Bolsonaro's campaign basically rests on his record to date and continuing down the same road of neo-liberal nation-wrecking and taking no social responsibility for the lives and well-being of the Brazilian people. The tragic and unforgivable consequences of this were on full display during the pandemic.

Lula's platform revolves around rebuilding the country after six years of the anti-social offensive launched after President Dilma Rousseff, of the PT, was removed in a coup in 2016 to placate the international financial oligarchy. After that the coup forces took aim at Lula to prevent the people's forces from returning him and a PT government to office in 2018, so the wrecking could continue. The program for rebuilding Brazil that Lula is running on today calls for investing in social programs, combating inflation by controlling prices, protecting the environment and defending Brazil's sovereignty.


Bitter Experience of 2018 Election

In the last election, as in the current one, Lula consistently led all the voter intention polls. This was in spite of his being in prison and having to fight one legal battle after another to defend himself against trumped-up corruption charges aimed at destroying his reputation and taking him out of the running for a third term as president. The operation mounted against him involved persecution in the media and by politicized judicial actors on a mission to have him convicted, jailed and disqualified as a candidate -- without evidence and in violation of his right to due process and the presumption of innocence.

The Armed Forces were also mobilized to play a role. The Chief of Staff of the Army issued a thinly veiled threat via Twitter to the justices of the Supreme Court, that the Army would "reject impunity" should the court not deny Lula's bid to remain out of jail. Lula had made it clear he would continue to fight as long as there were still avenues open for him to appeal the harsh prison sentence handed to him by the architect of the judicial war ("lawfare") being waged against him.

It is worth recalling that following a U.S.-supported coup in 1964 the Brazilian people suffered through 21 years of bloody military rule that only ended in 1985.

The Supreme Court justices seemed to get the Army's threat that it would "reject impunity" and voted by the narrowest of margins to lock Lula up to begin serving an unjust 12-year sentence. The disqualification of his candidacy came a few months later when the campaign was in full swing, necessitating a last minute change in candidates and ultimately costing the PT and its allies the presidency they had been on track to win.

Last year, with Bolsonaro in the presidency and Lula out of jail with his convictions all on the way to being quashed (all have since been annulled), the Army chief who tweeted the threat to the Supreme Court confirmed that it did not come from him as an individual but from the Armed Forces as a whole. He also let it be known that at the time, the business and banking communities were demanding a military intervention.
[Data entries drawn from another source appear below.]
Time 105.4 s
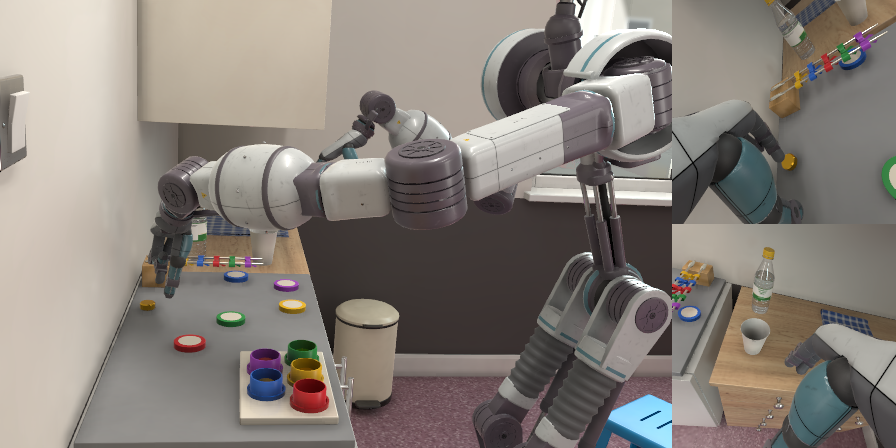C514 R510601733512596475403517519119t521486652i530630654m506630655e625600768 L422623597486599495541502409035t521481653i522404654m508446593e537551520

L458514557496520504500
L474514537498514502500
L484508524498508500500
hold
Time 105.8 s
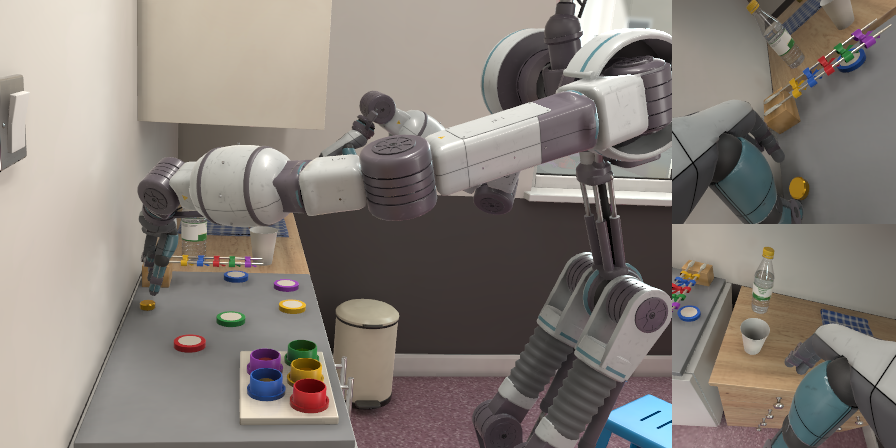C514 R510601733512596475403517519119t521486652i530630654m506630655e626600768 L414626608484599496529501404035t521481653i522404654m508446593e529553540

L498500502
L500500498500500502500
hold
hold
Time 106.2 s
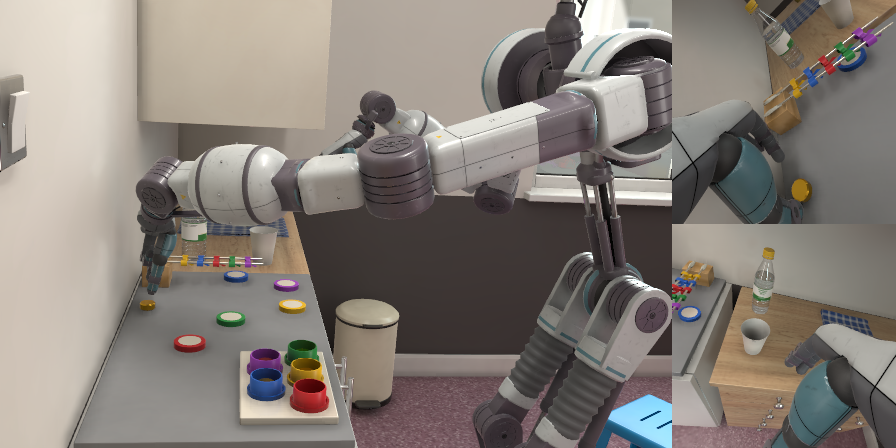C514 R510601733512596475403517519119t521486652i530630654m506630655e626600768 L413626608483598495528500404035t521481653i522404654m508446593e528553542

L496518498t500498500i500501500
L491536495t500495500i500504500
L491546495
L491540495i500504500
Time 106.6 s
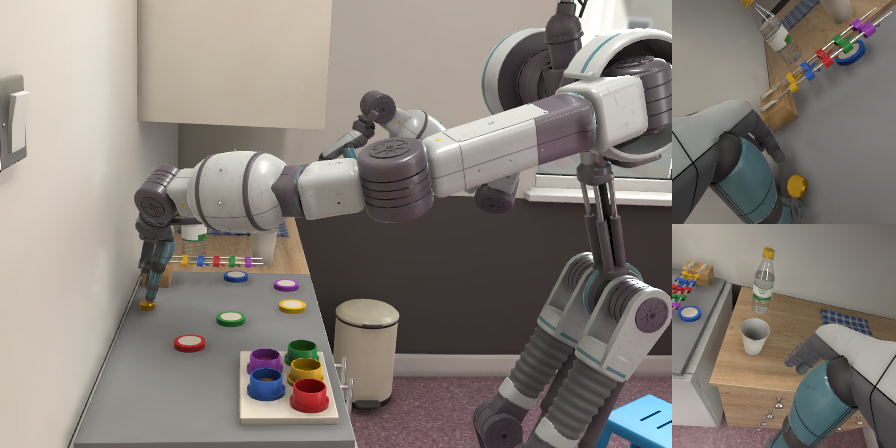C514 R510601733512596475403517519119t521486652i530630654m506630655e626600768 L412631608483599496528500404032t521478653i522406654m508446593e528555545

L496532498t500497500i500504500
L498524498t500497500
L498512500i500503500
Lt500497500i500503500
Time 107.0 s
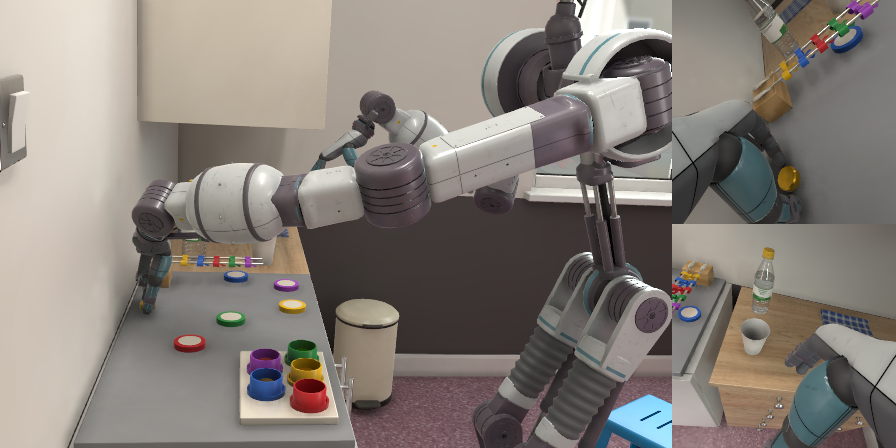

Given this sordid history, the people's forces are taking nothing for granted today, even the possibility that based on the false claims Bolsonaro has repeated about the voting system being "insecure" and his suggestion that he might not accept the results if they are not "clean," he and his supporters, with many members of the police and military among them, might try to stage a Trump-style violent self-coup attempt to hold onto power. Whether or not that actually happens the people's forces have gained a lot of experience over the years through the fights they have had to wage against the forces of reaction that have interfered to prevent them from electing leaders and governments of their choosing, and they are in action to make sure that does not happen in this election like it did in the last one.


Voting System Is Secure, Abuse of Power Is the Problem

To refute the false claims floated by Bolsonaro about the unreliability of Brazil's voting system as a possible prelude to his crying "fraud" if he does not win, the PT recently held a video conference to inform its members abroad as well as political parties with which it has friendly relations about Brazil's electoral process. CPC(M-L) was among the 61 parties from 41 countries represented at the conference.
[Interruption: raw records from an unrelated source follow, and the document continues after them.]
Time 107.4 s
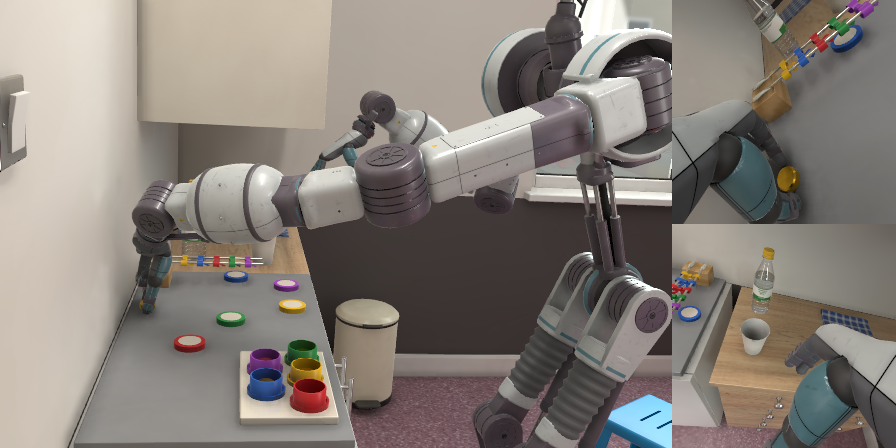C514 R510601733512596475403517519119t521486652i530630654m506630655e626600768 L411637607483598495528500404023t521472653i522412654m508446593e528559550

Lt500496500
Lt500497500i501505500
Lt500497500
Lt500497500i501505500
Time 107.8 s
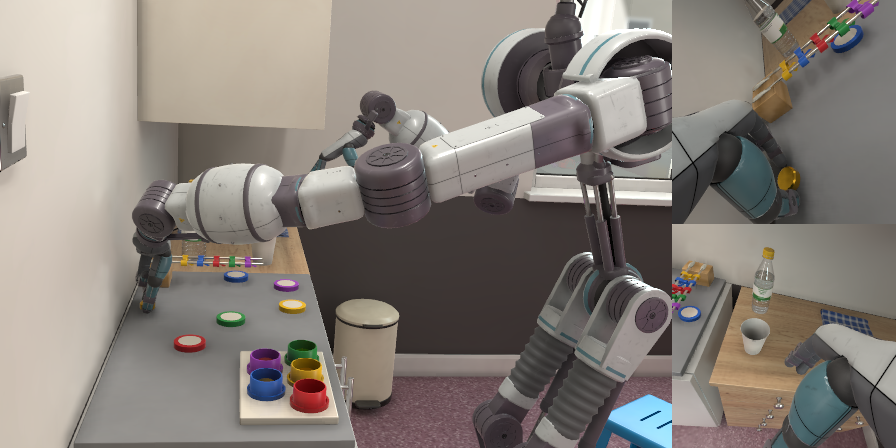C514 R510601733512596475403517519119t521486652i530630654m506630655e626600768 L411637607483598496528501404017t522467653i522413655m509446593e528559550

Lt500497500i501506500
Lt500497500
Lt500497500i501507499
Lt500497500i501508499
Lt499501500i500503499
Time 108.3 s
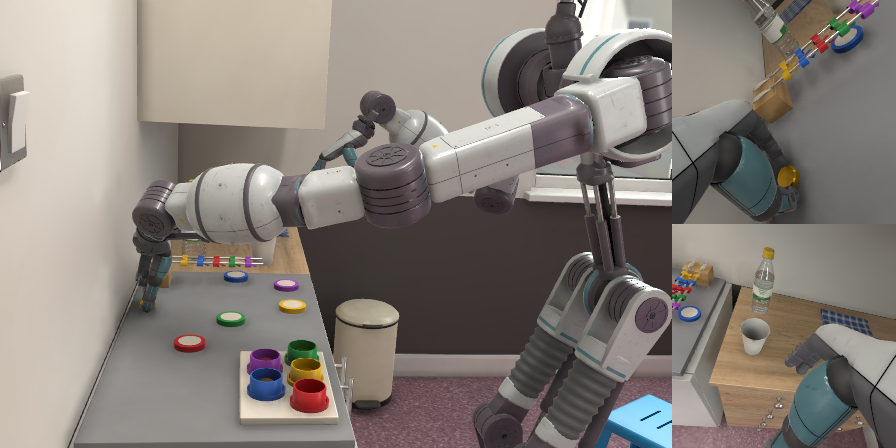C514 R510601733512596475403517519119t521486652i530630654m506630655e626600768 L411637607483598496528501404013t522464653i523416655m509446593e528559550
Gleisi Hoffman, National President of the PT, acknowledged that support from party activists living abroad and others who have for years stood with the Brazilian people in their fight to defend their democratic rights played an important role in the fight to free Lula and in opposing "the replacement of politics by hate" that helped raise Bolsonaro to power in 2018. Bolsonaro is a figurehead of the right-wing fundamentalist movement worldwide, she said, and holds a lot of power in it. She also said that his supporters have made many attempts to provoke the PT using violence, the most serious being the killing of two PT members, one the party's national treasurer, this summer. So they are being vigilant and careful not to get provoked and dragged into violent confrontations.

Some aspects of Brazil's electoral process emphasized in the presentation included:

- The security, efficiency and transparency of its fully digitized, auditable voting system which is among the most modern and sophisticated in the world. Voter fraud is not, and has not been a problem since the institution of electronic voting in Brazil over 20 years ago. It was a problem in the past when voting was done by marking paper ballots and depositing them in a box. Sometimes boxes would arrive at voting stations pre-filled with marked ballots.
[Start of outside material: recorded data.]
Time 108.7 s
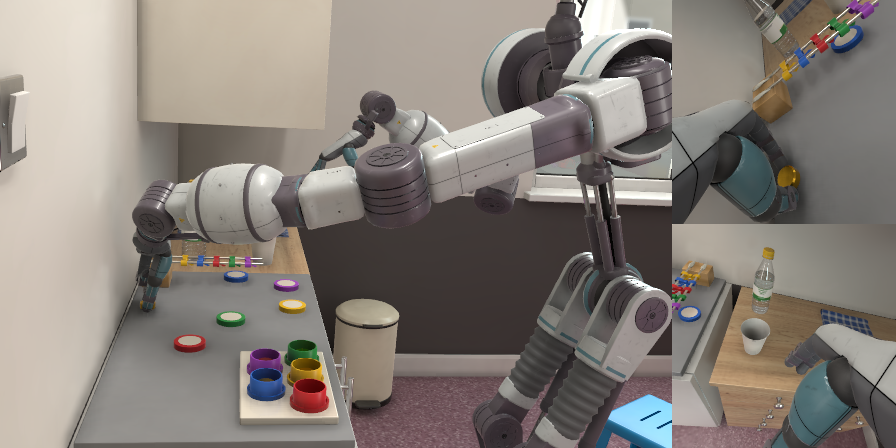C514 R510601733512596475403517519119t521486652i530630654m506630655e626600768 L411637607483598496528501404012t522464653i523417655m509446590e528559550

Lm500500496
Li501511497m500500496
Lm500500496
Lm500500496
- The abuse of power is a big concern. Over the last few months Bolsonaro has been handing out large amounts of public funds in so-called emergency aid to Brazilians and paying some parliamentarians from a secret parallel budget to buy their loyalty. He also turned a state celebration of the September 7 bicentenary of Brazil's independence from Portugal into a campaign rally, using public funds and the army for that purpose. After a complaint was submitted to the High Electoral Court it issued an order forbidding the use of any images or videos from that event in his election campaign. More recently, however, he did the same thing on the world stage, using the United Nations General Assembly as a platform to campaign for his re-election. The video of his shameless performance in which he told lies and attacked his opponent Lula in all but name remains available for viewing and listening to in seven languages on the UN’s website.

- Fake news and disinformation disseminated on a mass scale to manipulate the vote, as took place in 2018, has been addressed by the electoral law. The High Electoral Court which administers and monitors elections has solicited the assistance of major social media companies in detecting and countering activity prohibited by the electoral law and violations of their own policies on their platforms.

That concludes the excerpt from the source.